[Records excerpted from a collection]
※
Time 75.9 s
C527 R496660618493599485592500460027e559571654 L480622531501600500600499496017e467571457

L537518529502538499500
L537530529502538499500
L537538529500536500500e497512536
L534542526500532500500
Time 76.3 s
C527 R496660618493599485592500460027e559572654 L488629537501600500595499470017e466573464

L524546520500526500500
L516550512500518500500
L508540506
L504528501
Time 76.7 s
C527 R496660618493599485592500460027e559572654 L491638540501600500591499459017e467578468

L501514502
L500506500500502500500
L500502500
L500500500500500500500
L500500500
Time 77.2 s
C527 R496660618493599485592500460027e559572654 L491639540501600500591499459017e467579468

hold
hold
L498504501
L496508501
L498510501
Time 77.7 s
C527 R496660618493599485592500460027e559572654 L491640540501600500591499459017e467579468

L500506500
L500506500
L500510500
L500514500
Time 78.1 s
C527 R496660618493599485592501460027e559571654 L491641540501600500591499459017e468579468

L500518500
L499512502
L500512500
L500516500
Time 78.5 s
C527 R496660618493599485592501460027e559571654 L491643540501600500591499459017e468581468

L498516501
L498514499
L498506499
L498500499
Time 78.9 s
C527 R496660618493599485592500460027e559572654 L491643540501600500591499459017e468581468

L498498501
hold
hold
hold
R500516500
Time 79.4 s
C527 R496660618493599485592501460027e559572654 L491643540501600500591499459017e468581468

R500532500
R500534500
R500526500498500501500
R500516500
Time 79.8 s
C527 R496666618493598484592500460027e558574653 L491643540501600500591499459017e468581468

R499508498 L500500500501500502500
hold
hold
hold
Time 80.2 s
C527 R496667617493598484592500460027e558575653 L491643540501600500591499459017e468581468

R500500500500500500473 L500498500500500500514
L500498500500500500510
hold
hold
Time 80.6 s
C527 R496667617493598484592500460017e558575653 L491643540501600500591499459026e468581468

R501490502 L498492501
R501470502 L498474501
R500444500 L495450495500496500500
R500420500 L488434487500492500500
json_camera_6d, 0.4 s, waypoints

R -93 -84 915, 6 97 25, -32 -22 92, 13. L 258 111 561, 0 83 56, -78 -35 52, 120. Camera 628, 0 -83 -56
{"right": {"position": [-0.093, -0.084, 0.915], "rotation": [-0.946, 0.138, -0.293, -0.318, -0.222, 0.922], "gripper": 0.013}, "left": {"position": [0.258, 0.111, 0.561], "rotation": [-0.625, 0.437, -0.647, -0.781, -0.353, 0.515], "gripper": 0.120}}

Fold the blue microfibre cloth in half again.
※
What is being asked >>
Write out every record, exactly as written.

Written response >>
Time 75.9 s
C527 R496660618493599485592500460027e559571654 L480622531501600500600499496017e467571457

L537518529502538499500
L537530529502538499500
L537538529500536500500e497512536
L534542526500532500500
Time 76.3 s
C527 R496660618493599485592500460027e559572654 L488629537501600500595499470017e466573464

L524546520500526500500
L516550512500518500500
L508540506
L504528501
Time 76.7 s
C527 R496660618493599485592500460027e559572654 L491638540501600500591499459017e467578468

L501514502
L500506500500502500500
L500502500
L500500500500500500500
L500500500
Time 77.2 s
C527 R496660618493599485592500460027e559572654 L491639540501600500591499459017e467579468

hold
hold
L498504501
L496508501
L498510501
Time 77.7 s
C527 R496660618493599485592500460027e559572654 L491640540501600500591499459017e467579468

L500506500
L500506500
L500510500
L500514500
Time 78.1 s
C527 R496660618493599485592501460027e559571654 L491641540501600500591499459017e468579468

L500518500
L499512502
L500512500
L500516500
Time 78.5 s
C527 R496660618493599485592501460027e559571654 L491643540501600500591499459017e468581468

L498516501
L498514499
L498506499
L498500499
Time 78.9 s
C527 R496660618493599485592500460027e559572654 L491643540501600500591499459017e468581468

L498498501
hold
hold
hold
R500516500
Time 79.4 s
C527 R496660618493599485592501460027e559572654 L491643540501600500591499459017e468581468

R500532500
R500534500
R500526500498500501500
R500516500
Time 79.8 s
C527 R496666618493598484592500460027e558574653 L491643540501600500591499459017e468581468

R499508498 L500500500501500502500
hold
hold
hold
Time 80.2 s
C527 R496667617493598484592500460027e558575653 L491643540501600500591499459017e468581468

R500500500500500500473 L500498500500500500514
L500498500500500500510
hold
hold
Time 80.6 s
C527 R496667617493598484592500460017e558575653 L491643540501600500591499459026e468581468

R501490502 L498492501
R501470502 L498474501
R500444500 L495450495500496500500
R500420500 L488434487500492500500
json_camera_6d, 0.4 s, waypoints

R -93 -84 915, 6 97 25, -32 -22 92, 13. L 258 111 561, 0 83 56, -78 -35 52, 120. Camera 628, 0 -83 -56
{"right": {"position": [-0.093, -0.084, 0.915], "rotation": [-0.946, 0.138, -0.293, -0.318, -0.222, 0.922], "gripper": 0.013}, "left": {"position": [0.258, 0.111, 0.561], "rotation": [-0.625, 0.437, -0.647, -0.781, -0.353, 0.515], "gripper": 0.120}}

Fold the blue microfibre cloth in half again.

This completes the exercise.